Further afield, Nigeria holds pivotal elections at the end of next month. Will the outcome lend itself to a renewed Nigeria-South Africa strategic ‘concert’ on the African stage? How will budding Kenya-Nigeria ties factor into this? And, ultimately, how will Africa’s numerous conflicts, from potential genocide in the Central African Republic, to Jihadist incursions in north and central Mali, and stabilising Eastern Democratic Republic of the Congo, pan out? Or will the ‘Africa rising’ narrative outweigh these weightier concerns?

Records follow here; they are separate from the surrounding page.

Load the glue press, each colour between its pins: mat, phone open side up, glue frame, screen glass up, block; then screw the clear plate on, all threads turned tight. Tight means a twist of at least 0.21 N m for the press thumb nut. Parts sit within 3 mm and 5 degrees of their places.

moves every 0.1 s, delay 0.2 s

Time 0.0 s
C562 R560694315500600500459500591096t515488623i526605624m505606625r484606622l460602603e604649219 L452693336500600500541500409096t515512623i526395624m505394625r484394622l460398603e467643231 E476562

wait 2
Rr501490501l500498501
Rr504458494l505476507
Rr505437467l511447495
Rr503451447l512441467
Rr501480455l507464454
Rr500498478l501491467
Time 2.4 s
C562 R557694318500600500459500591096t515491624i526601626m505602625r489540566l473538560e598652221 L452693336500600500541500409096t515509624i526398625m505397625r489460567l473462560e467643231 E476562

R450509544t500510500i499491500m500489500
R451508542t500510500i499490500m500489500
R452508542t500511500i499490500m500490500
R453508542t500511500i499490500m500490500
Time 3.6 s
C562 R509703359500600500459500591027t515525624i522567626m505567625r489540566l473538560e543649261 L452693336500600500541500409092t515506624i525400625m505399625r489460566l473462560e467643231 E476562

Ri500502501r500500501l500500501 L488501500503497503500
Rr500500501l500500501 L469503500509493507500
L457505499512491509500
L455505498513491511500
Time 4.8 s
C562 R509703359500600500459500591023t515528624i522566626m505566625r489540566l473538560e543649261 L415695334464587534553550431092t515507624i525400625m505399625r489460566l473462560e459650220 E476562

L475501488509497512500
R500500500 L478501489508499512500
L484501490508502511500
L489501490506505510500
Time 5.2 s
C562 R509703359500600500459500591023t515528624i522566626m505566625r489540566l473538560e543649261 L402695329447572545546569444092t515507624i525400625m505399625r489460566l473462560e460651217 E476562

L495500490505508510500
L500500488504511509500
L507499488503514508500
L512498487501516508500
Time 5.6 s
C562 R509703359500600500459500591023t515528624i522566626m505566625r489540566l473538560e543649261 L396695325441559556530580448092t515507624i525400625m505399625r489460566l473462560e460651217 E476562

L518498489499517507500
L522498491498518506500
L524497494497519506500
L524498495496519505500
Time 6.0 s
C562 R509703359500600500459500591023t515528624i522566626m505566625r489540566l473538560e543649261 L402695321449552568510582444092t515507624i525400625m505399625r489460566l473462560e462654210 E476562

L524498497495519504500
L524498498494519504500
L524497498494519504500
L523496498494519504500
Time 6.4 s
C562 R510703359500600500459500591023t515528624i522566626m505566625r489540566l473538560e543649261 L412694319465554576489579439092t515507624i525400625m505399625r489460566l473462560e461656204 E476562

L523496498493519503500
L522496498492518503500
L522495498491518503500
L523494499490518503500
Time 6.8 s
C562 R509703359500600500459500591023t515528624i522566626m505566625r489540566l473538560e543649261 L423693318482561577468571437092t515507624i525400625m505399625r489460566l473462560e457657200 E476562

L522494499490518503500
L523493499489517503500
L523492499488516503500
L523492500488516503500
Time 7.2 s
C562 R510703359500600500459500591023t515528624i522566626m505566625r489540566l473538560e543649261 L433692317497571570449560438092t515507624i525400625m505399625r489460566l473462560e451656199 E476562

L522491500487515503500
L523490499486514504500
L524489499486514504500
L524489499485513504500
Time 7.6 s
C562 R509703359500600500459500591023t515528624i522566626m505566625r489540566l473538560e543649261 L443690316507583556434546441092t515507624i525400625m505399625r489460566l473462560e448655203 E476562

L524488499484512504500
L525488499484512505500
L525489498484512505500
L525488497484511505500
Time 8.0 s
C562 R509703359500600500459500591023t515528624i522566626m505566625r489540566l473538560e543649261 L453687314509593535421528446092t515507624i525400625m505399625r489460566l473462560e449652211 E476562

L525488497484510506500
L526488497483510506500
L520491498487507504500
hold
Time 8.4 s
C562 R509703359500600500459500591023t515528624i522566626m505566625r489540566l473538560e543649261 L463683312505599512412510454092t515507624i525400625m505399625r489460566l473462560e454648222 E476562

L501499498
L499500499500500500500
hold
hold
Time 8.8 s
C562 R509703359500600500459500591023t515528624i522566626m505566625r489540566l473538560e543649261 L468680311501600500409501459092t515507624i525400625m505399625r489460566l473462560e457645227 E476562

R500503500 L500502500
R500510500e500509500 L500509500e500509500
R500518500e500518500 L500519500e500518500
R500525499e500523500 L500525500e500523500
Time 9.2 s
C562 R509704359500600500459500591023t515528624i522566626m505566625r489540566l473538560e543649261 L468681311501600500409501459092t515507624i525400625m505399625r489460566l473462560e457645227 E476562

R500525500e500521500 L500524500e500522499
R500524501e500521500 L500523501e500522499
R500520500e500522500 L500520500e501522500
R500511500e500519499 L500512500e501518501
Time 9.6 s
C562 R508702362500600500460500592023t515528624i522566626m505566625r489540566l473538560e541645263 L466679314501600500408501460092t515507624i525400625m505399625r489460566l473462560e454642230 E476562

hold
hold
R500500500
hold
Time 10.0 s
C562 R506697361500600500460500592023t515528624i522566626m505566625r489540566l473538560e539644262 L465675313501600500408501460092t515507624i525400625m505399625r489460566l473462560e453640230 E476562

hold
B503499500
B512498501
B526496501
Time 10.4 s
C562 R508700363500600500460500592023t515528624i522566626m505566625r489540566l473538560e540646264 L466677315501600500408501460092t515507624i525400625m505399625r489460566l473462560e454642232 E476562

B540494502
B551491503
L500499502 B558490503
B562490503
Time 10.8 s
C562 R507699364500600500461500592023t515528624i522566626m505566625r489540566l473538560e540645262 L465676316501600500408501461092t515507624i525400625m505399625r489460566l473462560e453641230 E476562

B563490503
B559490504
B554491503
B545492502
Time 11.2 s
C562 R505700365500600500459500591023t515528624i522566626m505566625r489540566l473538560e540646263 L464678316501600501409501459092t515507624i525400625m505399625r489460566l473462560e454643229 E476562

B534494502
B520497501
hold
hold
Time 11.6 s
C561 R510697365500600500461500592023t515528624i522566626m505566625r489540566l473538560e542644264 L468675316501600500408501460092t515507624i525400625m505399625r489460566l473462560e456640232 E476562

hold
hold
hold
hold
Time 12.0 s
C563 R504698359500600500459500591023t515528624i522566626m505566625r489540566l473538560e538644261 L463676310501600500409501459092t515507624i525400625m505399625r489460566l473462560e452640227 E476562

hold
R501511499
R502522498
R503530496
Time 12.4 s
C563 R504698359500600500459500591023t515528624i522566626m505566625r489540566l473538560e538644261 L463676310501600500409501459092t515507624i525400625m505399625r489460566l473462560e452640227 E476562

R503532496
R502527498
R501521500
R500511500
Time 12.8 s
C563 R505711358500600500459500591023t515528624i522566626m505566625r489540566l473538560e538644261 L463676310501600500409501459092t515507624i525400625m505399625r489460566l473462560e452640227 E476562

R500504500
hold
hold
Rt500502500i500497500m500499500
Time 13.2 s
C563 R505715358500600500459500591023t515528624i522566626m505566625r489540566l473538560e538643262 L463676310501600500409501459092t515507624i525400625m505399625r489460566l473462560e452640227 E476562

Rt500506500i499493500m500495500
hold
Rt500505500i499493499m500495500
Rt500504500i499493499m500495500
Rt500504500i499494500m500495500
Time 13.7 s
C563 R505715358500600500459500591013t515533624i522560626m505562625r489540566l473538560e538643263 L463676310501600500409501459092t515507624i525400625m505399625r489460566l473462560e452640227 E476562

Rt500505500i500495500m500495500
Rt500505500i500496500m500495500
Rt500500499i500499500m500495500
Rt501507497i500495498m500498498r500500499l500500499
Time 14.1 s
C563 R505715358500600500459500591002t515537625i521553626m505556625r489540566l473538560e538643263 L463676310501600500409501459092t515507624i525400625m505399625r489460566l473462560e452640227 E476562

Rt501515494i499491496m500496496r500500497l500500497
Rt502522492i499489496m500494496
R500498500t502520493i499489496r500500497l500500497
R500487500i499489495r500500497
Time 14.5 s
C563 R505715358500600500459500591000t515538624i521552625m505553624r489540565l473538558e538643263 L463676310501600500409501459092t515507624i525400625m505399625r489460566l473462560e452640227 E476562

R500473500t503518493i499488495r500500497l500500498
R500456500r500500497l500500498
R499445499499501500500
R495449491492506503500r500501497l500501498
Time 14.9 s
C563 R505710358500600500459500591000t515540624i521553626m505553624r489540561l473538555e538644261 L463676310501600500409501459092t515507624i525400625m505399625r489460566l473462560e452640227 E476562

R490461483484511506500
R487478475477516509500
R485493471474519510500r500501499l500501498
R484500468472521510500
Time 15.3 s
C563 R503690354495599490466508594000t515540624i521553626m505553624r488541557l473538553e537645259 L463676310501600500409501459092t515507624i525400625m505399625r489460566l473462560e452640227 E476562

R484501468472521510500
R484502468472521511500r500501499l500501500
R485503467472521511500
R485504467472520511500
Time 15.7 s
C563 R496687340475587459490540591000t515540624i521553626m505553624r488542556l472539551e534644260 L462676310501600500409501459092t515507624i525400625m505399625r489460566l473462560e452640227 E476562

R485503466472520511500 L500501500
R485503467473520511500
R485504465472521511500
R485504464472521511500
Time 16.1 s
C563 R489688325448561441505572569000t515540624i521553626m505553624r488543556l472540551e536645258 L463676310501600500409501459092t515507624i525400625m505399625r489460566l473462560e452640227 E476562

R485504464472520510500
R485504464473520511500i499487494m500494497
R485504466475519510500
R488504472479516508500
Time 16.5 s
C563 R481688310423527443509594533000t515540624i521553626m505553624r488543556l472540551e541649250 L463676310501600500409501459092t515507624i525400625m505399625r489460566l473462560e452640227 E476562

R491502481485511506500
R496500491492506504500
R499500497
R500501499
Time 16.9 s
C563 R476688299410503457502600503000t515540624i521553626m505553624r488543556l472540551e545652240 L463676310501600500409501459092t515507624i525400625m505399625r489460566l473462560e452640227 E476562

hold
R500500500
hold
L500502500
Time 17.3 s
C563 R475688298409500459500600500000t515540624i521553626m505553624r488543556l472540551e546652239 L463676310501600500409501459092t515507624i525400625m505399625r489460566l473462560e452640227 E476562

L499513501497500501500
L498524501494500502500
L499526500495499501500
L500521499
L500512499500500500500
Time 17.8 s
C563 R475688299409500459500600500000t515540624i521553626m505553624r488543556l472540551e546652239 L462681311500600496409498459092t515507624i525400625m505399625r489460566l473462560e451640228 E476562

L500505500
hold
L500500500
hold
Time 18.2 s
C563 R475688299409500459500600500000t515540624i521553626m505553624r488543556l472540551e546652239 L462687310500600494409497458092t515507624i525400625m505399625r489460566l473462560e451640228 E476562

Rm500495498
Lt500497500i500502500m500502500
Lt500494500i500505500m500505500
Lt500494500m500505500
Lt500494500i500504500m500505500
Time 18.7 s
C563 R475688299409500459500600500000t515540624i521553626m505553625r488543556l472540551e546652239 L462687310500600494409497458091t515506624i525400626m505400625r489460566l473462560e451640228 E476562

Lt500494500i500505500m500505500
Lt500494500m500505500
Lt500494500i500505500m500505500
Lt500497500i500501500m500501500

So we confront a complex world, from our perch at the Southern tip of Africa. What could be on our delegation’s interlocutors’ minds in Davos?

First, our structurally entrenched, low, economic growth, and a paucity of leadership to address it, is well-known. Africa is rising, but South Africa is stagnating.

Mitigating this is the substantial opportunities associated with government’s large procurement programme. But they are increasingly difficult to access, being enmeshed in local content, government procurement, and BBBEE legislative requirements. Revisions to investor protection legislation, and the associated expropriation axe hanging over foreign private security companies are additional concerns.

Second, the growing instability in some of our key state institutions will receive corridor attention. Whether labeled ‘white anting’ or state capture by the ‘nomenklatura’, it is clear that purges are being conducted. Good governance has given way to compromised governance, in conditions of structurally low growth, high unemployment, and high income inequality. Not surprisingly political risk is perceived to be rising in South Africa.

In an increasingly polarised and unstable world, South Africa has an opportunity to stand out within a broader positive outlook for the sub-continent. Unfortunately it is unlikely our delegation will be able to sell this message, much as I wish them luck.